Abandonnée par la Justice

Le 1er juillet 2014, lorsqu’elle passe devant la juge aux affaires familiales au tribunal de Bobigny pour sa demande d’ordonnance de protection, tous ses espoirs se retrouvent anéantis. La juge statue qu’il n’existe pas de danger immédiat car un de ses fils vit encore à la maison et que son conjoint passe une partie de l’année en Algérie. Elle qui avait décidé de chercher de l’aide auprès de la justice se retrouve abandonnée, exposée à de possibles représailles de la part de son mari. Le lendemain du jugement, elle décide de mettre fin à ses jours et se jette dans le canal à Aubervilliers.
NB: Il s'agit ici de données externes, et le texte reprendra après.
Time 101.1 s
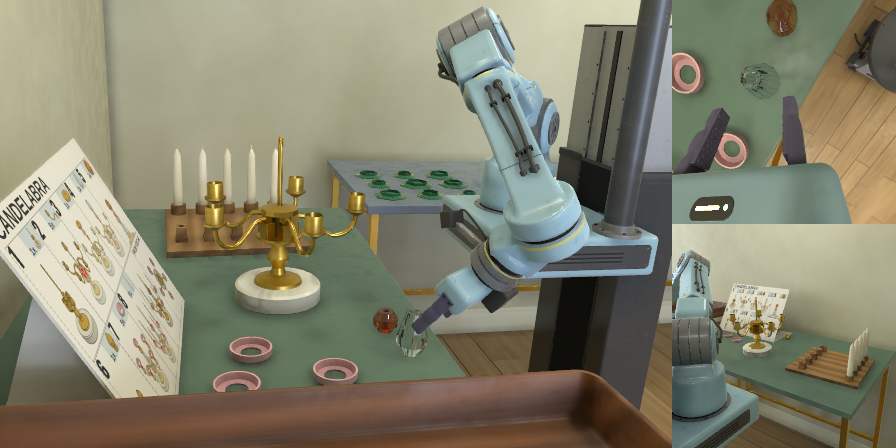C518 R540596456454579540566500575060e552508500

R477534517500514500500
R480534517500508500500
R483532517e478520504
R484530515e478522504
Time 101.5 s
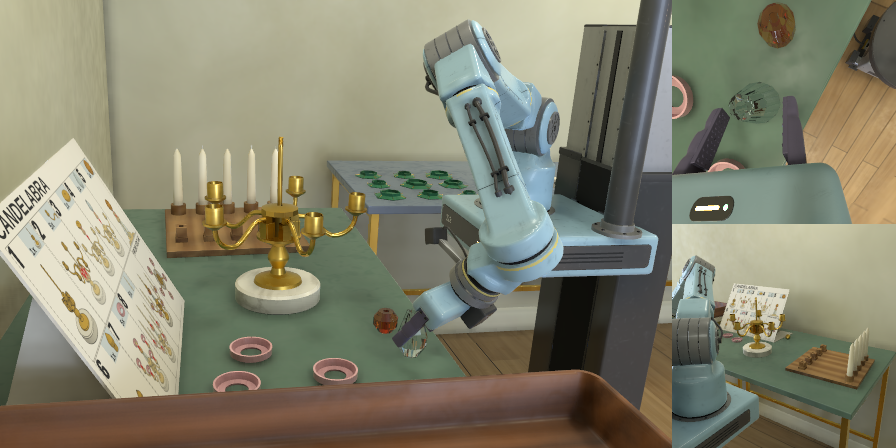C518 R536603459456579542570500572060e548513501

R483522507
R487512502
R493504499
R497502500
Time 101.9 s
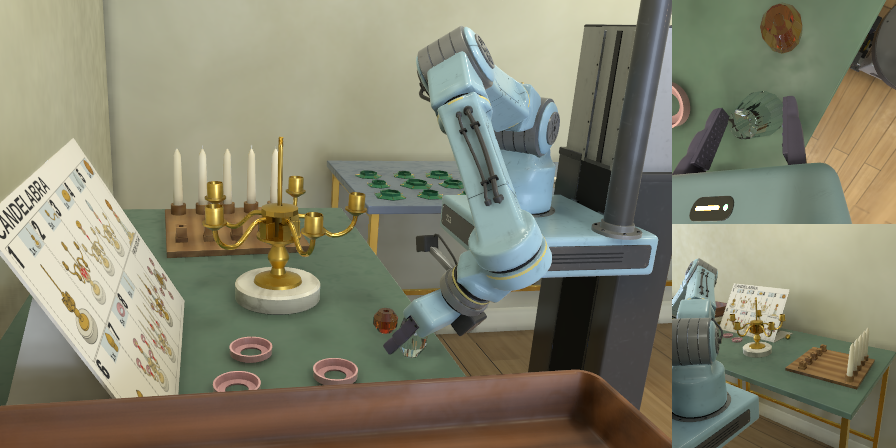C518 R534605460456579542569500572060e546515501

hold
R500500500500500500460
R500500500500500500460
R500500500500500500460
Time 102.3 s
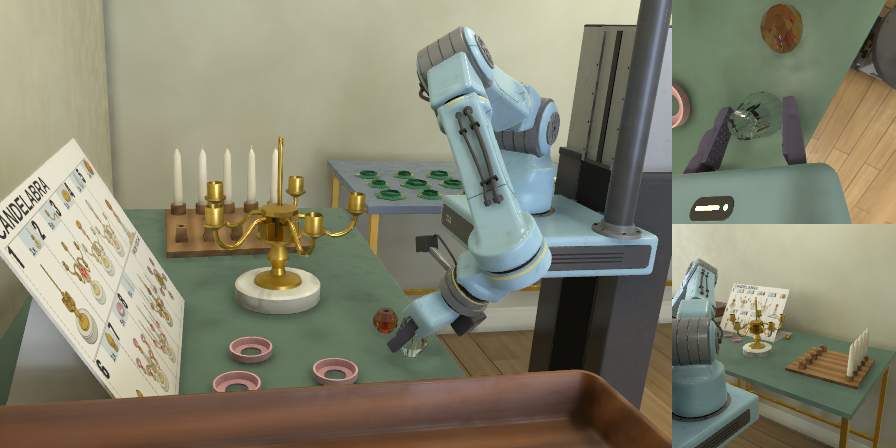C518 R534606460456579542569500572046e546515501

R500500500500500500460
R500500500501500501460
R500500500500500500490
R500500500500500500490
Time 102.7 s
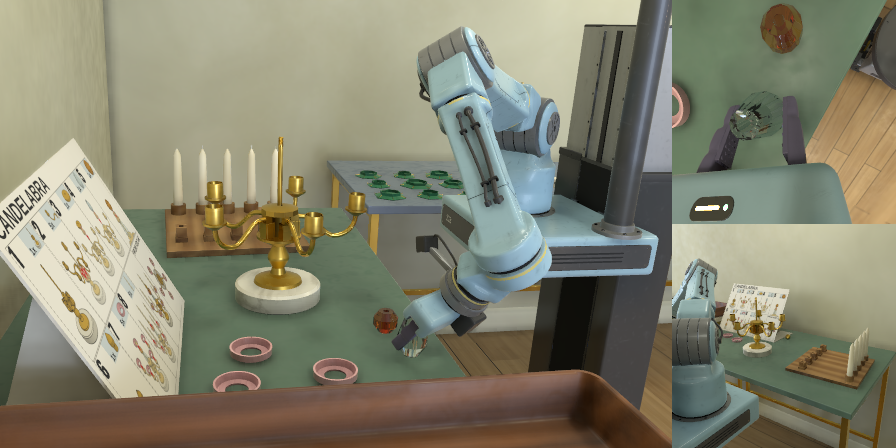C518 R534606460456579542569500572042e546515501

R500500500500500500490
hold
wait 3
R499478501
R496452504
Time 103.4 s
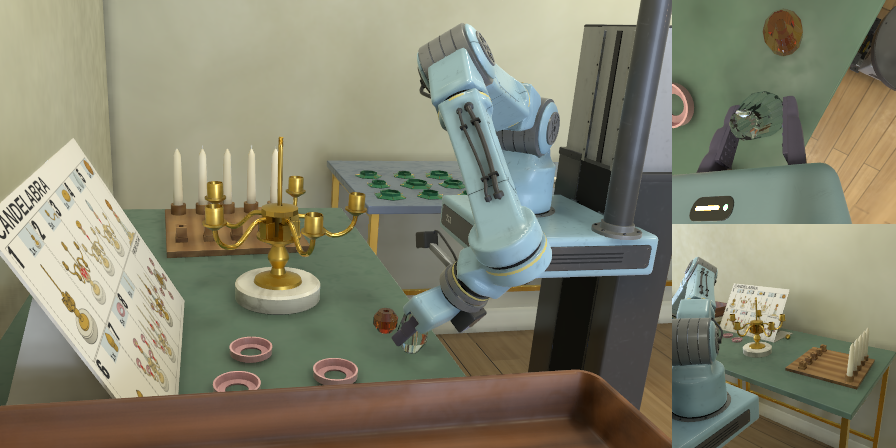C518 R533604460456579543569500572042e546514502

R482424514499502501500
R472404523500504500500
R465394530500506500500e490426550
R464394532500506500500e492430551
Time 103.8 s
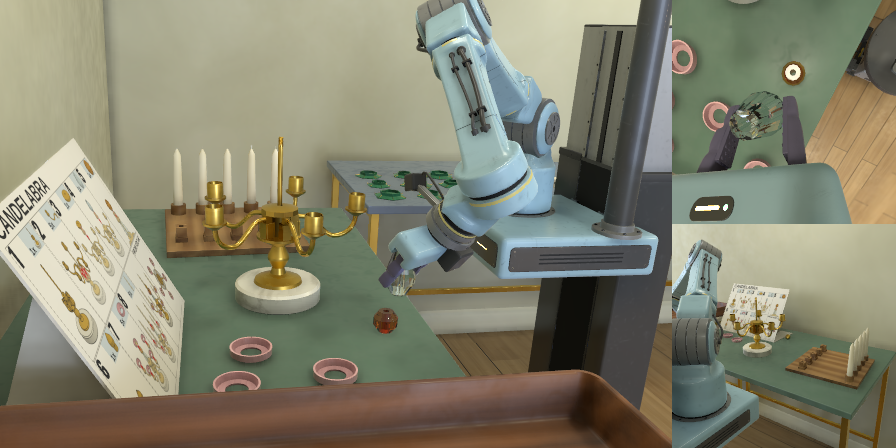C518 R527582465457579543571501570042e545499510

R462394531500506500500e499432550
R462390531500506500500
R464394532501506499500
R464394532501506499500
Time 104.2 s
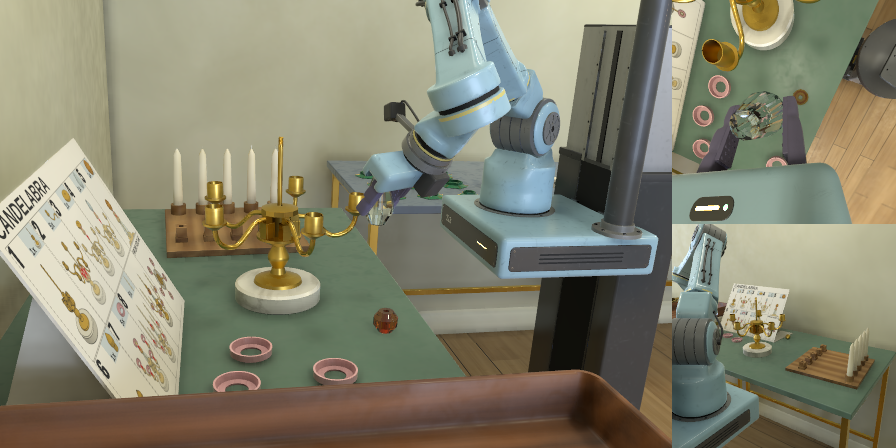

Sept ans après les faits, son avocate se dit « encore retournée par cette affaire. » Elle se souvient du moment où elle avait appris le suicide de sa cliente, par l’intermédiaire de ses filles : « J’étais extrêmement bouleversée. Je voulais écrire à la magistrate. J’avais préparé une lettre, mais je n’ai pas eu le courage de la lui envoyer. Peut-être étais-je encore trop jeune (j’avais 34 ans à l’époque), je manquais d’assurance. Si cela arrivait de nouveau aujourd’hui, j’irais carrément rendre visite au juge pour lui dire ce que j’en pense. »

Même si les magistrats sont beaucoup mieux informés sur les violences conjugales aujourd’hui, la prise en charge de ces dossiers laisse encore à désirer. Encore récemment, dans le Nord, le féminicide de Nathalie Debaillie a montré les failles du système police-justice. En 2019, cette femme s’était rendue plusieurs fois au commissariat de Lille pour signaler le comportement dangereux de son ex-compagnon, qui ne supportait pas leur séparation. Quelques semaines plus tard, il l’assassinait. Entre-temps, la police n’avait absolument rien fait pour lui venir en aide.